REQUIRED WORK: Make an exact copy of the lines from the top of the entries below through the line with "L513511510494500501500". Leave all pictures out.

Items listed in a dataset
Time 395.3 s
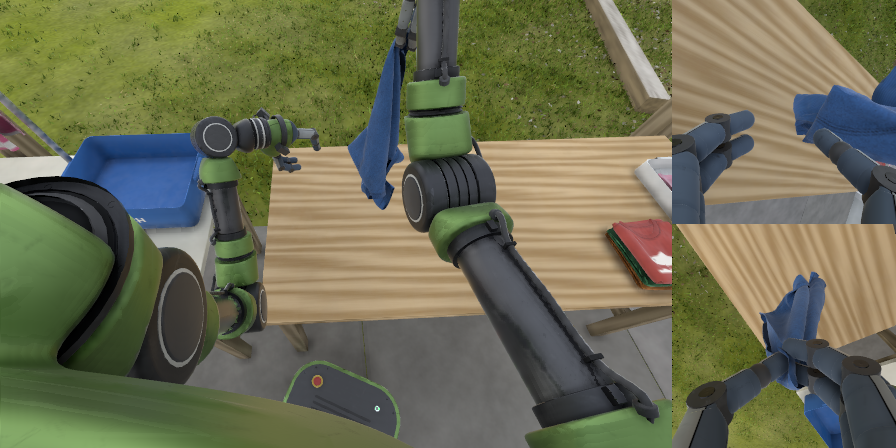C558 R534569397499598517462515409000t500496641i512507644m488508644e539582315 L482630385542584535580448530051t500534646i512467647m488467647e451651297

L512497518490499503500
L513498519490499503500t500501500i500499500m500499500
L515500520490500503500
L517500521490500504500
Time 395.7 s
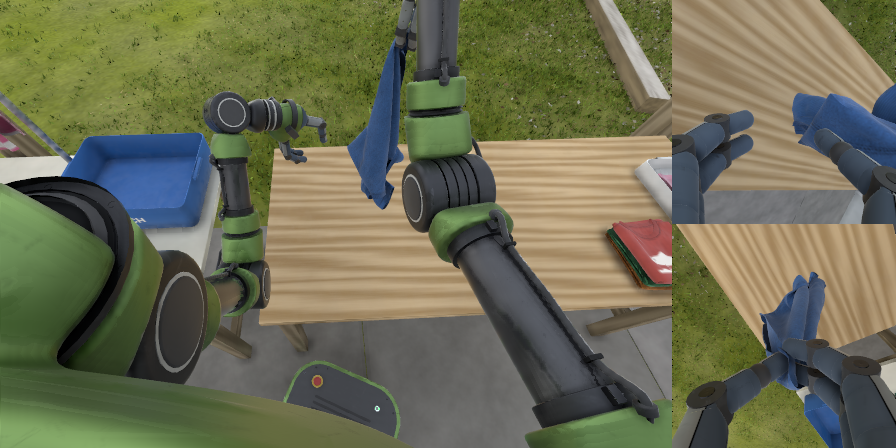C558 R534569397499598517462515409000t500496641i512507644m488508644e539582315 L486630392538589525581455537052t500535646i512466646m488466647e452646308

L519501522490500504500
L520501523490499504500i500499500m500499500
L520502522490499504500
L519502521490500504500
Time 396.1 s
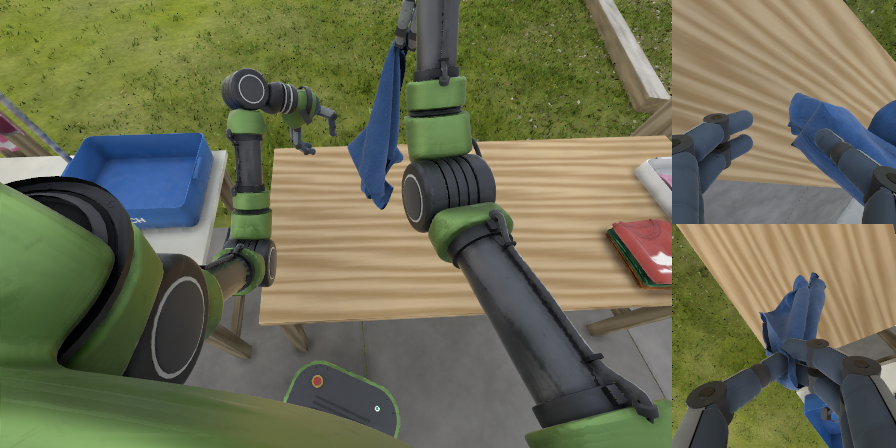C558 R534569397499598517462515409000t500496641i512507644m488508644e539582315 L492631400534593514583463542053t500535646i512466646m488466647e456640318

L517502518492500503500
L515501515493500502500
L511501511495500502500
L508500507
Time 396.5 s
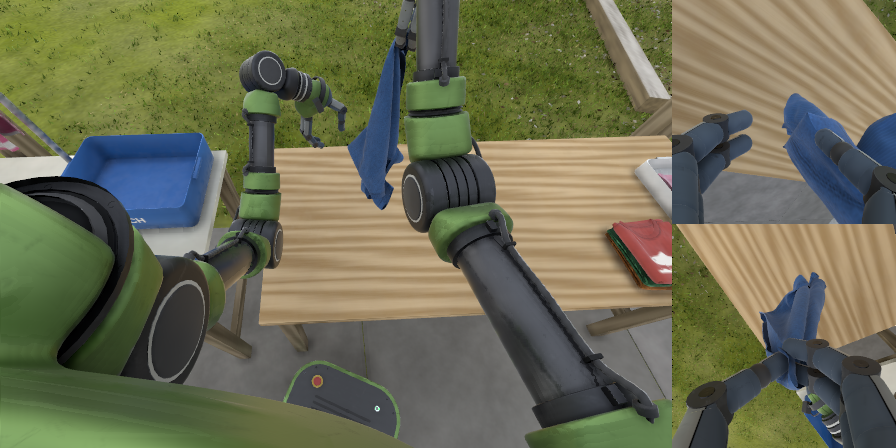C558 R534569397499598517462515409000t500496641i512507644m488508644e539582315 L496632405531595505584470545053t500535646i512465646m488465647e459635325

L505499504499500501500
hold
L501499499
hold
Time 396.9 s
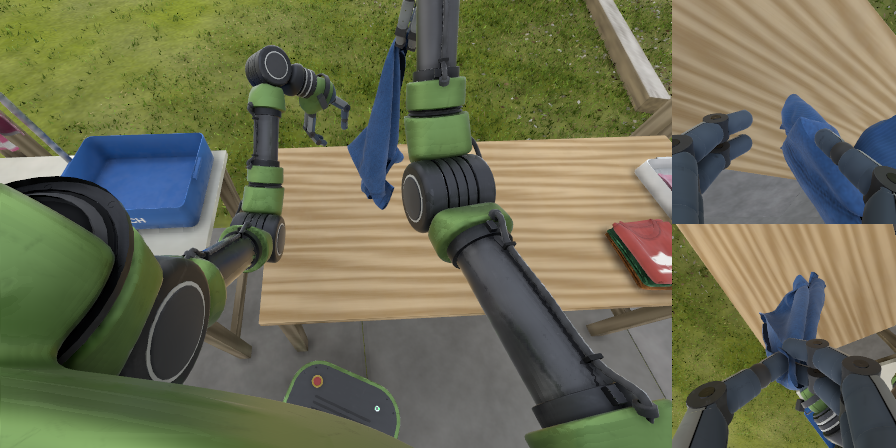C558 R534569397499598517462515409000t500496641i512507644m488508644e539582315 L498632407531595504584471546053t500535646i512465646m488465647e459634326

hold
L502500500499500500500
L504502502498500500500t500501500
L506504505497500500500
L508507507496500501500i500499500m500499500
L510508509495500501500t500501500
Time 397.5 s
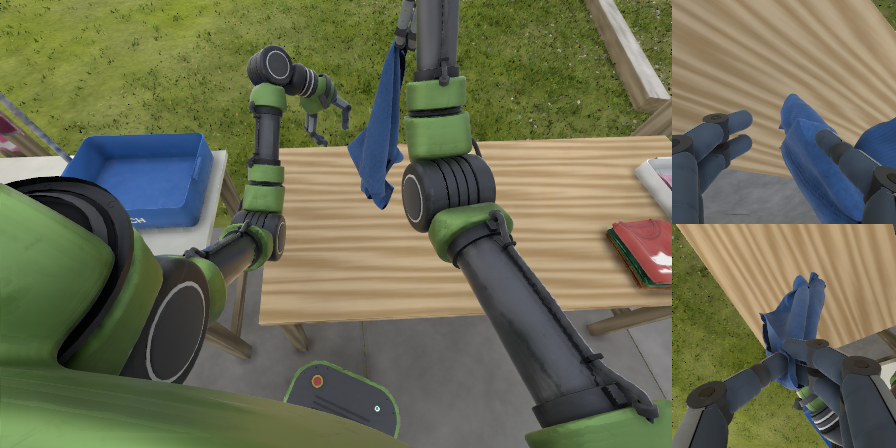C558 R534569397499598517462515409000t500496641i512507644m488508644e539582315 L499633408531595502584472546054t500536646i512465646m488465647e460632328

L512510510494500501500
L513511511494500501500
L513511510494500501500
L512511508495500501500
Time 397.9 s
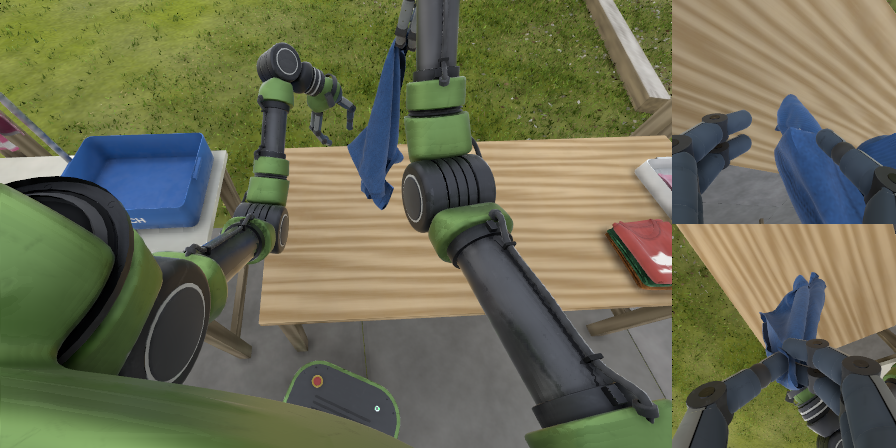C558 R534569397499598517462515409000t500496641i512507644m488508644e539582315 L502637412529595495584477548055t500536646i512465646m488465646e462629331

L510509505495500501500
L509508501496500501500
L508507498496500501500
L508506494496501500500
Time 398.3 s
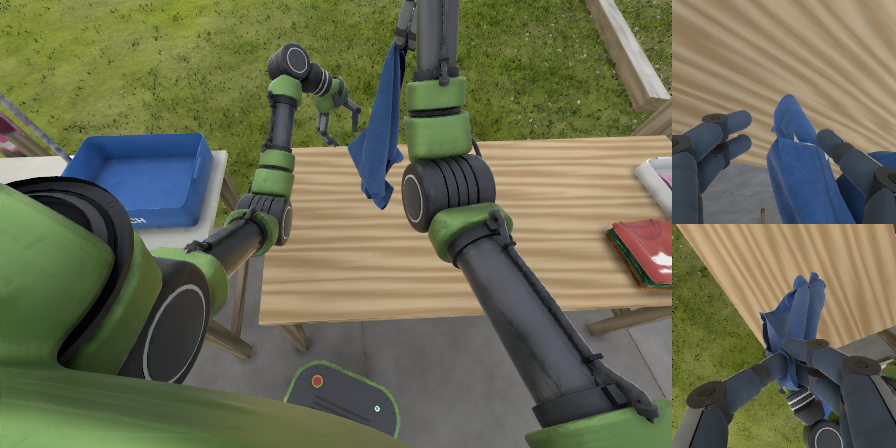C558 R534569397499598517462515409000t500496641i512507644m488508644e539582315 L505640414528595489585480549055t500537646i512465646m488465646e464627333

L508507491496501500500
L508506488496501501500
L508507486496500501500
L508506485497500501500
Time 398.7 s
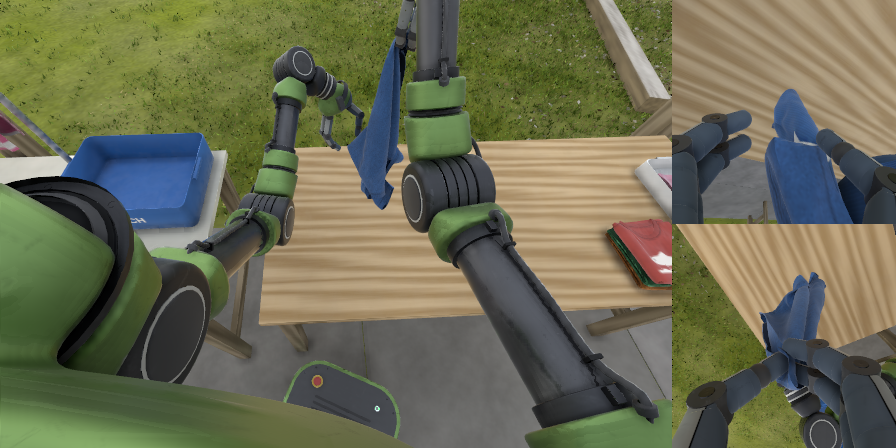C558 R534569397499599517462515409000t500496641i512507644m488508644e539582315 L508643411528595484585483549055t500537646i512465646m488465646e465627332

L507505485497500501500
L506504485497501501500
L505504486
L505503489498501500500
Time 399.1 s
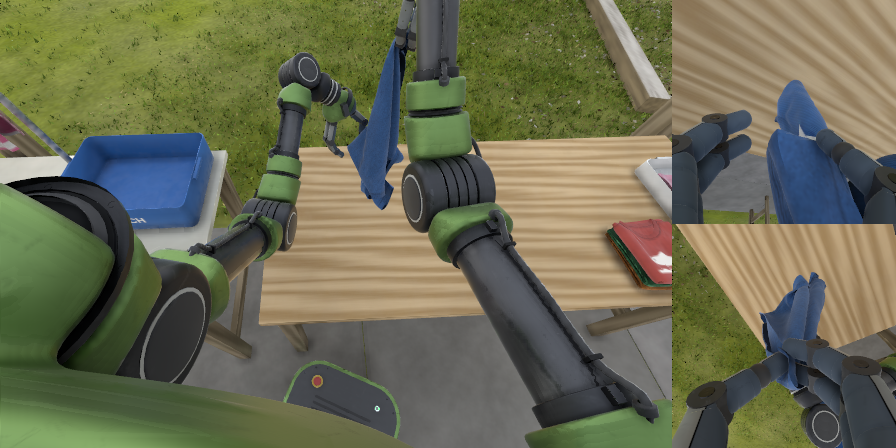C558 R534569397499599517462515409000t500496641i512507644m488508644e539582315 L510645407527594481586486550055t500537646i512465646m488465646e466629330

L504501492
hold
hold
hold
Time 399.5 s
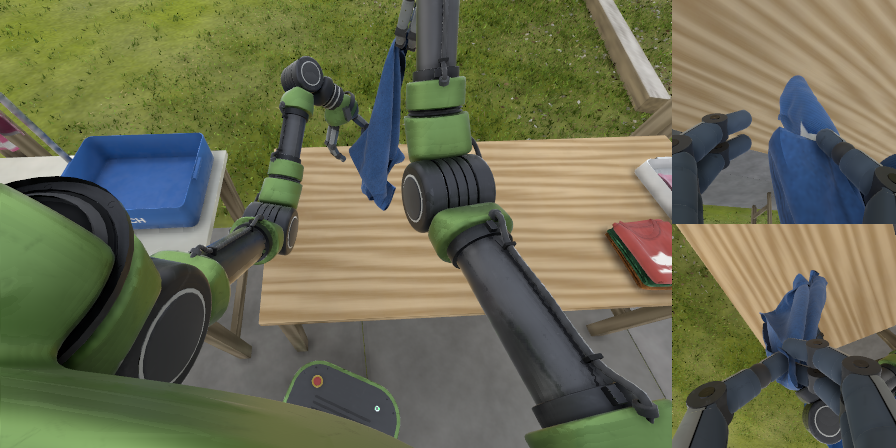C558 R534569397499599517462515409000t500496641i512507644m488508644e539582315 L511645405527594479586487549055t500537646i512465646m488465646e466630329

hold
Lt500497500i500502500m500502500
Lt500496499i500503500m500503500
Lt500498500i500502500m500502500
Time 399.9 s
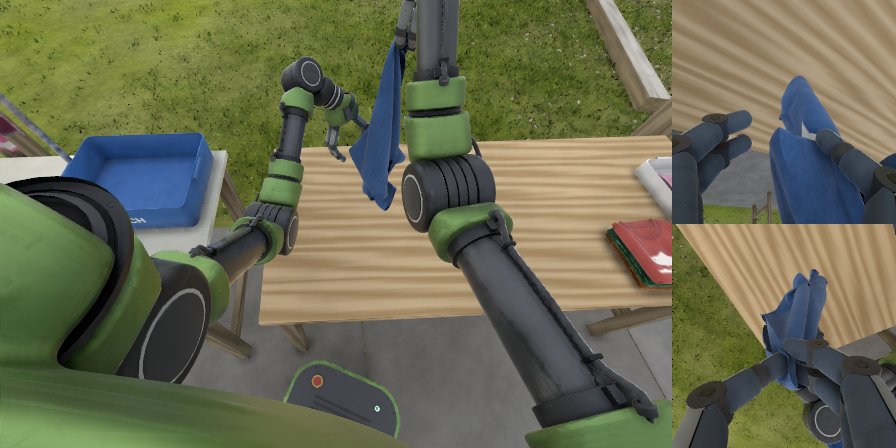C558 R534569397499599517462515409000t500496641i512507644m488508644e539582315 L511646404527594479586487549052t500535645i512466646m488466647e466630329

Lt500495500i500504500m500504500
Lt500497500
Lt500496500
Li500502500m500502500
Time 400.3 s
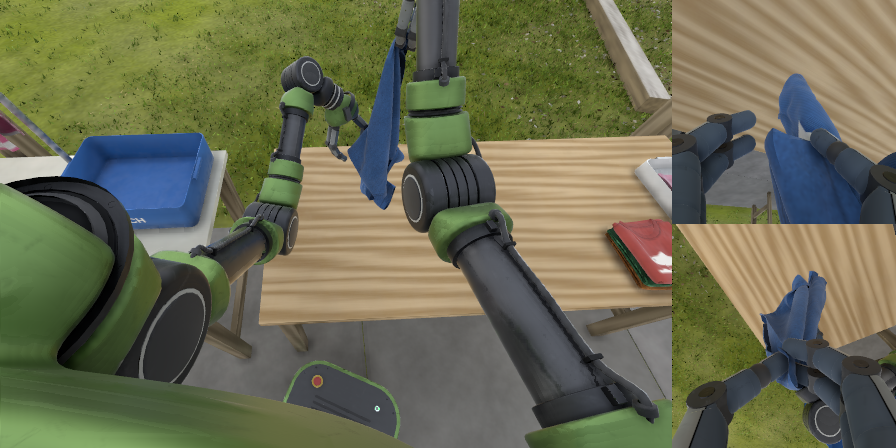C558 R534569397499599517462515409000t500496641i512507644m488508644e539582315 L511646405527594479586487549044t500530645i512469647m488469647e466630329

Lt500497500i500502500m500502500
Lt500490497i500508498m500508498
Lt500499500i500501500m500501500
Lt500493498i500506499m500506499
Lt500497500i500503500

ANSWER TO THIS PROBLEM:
Time 395.3 s
C558 R534569397499598517462515409000t500496641i512507644m488508644e539582315 L482630385542584535580448530051t500534646i512467647m488467647e451651297

L512497518490499503500
L513498519490499503500t500501500i500499500m500499500
L515500520490500503500
L517500521490500504500
Time 395.7 s
C558 R534569397499598517462515409000t500496641i512507644m488508644e539582315 L486630392538589525581455537052t500535646i512466646m488466647e452646308

L519501522490500504500
L520501523490499504500i500499500m500499500
L520502522490499504500
L519502521490500504500
Time 396.1 s
C558 R534569397499598517462515409000t500496641i512507644m488508644e539582315 L492631400534593514583463542053t500535646i512466646m488466647e456640318

L517502518492500503500
L515501515493500502500
L511501511495500502500
L508500507
Time 396.5 s
C558 R534569397499598517462515409000t500496641i512507644m488508644e539582315 L496632405531595505584470545053t500535646i512465646m488465647e459635325

L505499504499500501500
hold
L501499499
hold
Time 396.9 s
C558 R534569397499598517462515409000t500496641i512507644m488508644e539582315 L498632407531595504584471546053t500535646i512465646m488465647e459634326

hold
L502500500499500500500
L504502502498500500500t500501500
L506504505497500500500
L508507507496500501500i500499500m500499500
L510508509495500501500t500501500
Time 397.5 s
C558 R534569397499598517462515409000t500496641i512507644m488508644e539582315 L499633408531595502584472546054t500536646i512465646m488465647e460632328

L512510510494500501500
L513511511494500501500
L513511510494500501500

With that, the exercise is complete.